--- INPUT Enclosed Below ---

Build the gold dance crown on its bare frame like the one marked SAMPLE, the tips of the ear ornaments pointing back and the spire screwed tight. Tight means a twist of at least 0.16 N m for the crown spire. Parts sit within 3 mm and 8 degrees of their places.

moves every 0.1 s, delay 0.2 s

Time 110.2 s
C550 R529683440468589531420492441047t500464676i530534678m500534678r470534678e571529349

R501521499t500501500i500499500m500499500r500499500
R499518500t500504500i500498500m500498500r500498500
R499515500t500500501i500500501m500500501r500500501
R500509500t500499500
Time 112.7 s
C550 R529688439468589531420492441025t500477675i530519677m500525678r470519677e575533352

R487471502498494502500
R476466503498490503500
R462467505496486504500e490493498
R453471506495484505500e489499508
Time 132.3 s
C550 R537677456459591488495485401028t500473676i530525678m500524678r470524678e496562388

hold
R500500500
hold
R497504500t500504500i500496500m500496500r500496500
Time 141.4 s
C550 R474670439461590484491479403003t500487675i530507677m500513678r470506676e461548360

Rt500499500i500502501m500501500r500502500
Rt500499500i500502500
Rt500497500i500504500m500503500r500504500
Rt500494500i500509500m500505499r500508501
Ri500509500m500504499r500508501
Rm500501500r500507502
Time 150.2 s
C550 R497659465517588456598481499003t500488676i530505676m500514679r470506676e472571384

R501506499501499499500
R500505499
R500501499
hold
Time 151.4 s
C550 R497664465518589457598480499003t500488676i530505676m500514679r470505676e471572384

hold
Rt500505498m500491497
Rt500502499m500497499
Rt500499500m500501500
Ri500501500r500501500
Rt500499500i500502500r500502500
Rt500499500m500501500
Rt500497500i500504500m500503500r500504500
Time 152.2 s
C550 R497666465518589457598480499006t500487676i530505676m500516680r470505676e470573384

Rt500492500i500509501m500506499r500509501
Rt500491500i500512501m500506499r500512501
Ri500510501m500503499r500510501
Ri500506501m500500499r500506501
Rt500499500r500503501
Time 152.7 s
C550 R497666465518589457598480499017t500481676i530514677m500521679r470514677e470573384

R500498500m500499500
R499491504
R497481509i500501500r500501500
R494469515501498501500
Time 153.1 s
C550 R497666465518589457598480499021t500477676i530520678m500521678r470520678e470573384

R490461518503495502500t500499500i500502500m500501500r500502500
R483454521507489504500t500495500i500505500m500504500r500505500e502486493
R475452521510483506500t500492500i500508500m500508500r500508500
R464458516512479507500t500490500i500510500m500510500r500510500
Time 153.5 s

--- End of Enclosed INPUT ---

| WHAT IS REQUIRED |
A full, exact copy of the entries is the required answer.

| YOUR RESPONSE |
Build the gold dance crown on its bare frame like the one marked SAMPLE, the tips of the ear ornaments pointing back and the spire screwed tight. Tight means a twist of at least 0.16 N m for the crown spire. Parts sit within 3 mm and 8 degrees of their places.

moves every 0.1 s, delay 0.2 s

Time 110.2 s
C550 R529683440468589531420492441047t500464676i530534678m500534678r470534678e571529349

R501521499t500501500i500499500m500499500r500499500
R499518500t500504500i500498500m500498500r500498500
R499515500t500500501i500500501m500500501r500500501
R500509500t500499500
Time 112.7 s
C550 R529688439468589531420492441025t500477675i530519677m500525678r470519677e575533352

R487471502498494502500
R476466503498490503500
R462467505496486504500e490493498
R453471506495484505500e489499508
Time 132.3 s
C550 R537677456459591488495485401028t500473676i530525678m500524678r470524678e496562388

hold
R500500500
hold
R497504500t500504500i500496500m500496500r500496500
Time 141.4 s
C550 R474670439461590484491479403003t500487675i530507677m500513678r470506676e461548360

Rt500499500i500502501m500501500r500502500
Rt500499500i500502500
Rt500497500i500504500m500503500r500504500
Rt500494500i500509500m500505499r500508501
Ri500509500m500504499r500508501
Rm500501500r500507502
Time 150.2 s
C550 R497659465517588456598481499003t500488676i530505676m500514679r470506676e472571384

R501506499501499499500
R500505499
R500501499
hold
Time 151.4 s
C550 R497664465518589457598480499003t500488676i530505676m500514679r470505676e471572384

hold
Rt500505498m500491497
Rt500502499m500497499
Rt500499500m500501500
Ri500501500r500501500
Rt500499500i500502500r500502500
Rt500499500m500501500
Rt500497500i500504500m500503500r500504500
Time 152.2 s
C550 R497666465518589457598480499006t500487676i530505676m500516680r470505676e470573384

Rt500492500i500509501m500506499r500509501
Rt500491500i500512501m500506499r500512501
Ri500510501m500503499r500510501
Ri500506501m500500499r500506501
Rt500499500r500503501
Time 152.7 s
C550 R497666465518589457598480499017t500481676i530514677m500521679r470514677e470573384

R500498500m500499500
R499491504
R497481509i500501500r500501500
R494469515501498501500
Time 153.1 s
C550 R497666465518589457598480499021t500477676i530520678m500521678r470520678e470573384

R490461518503495502500t500499500i500502500m500501500r500502500
R483454521507489504500t500495500i500505500m500504500r500505500e502486493
R475452521510483506500t500492500i500508500m500508500r500508500
R464458516512479507500t500490500i500510500m500510500r500510500
Time 153.5 s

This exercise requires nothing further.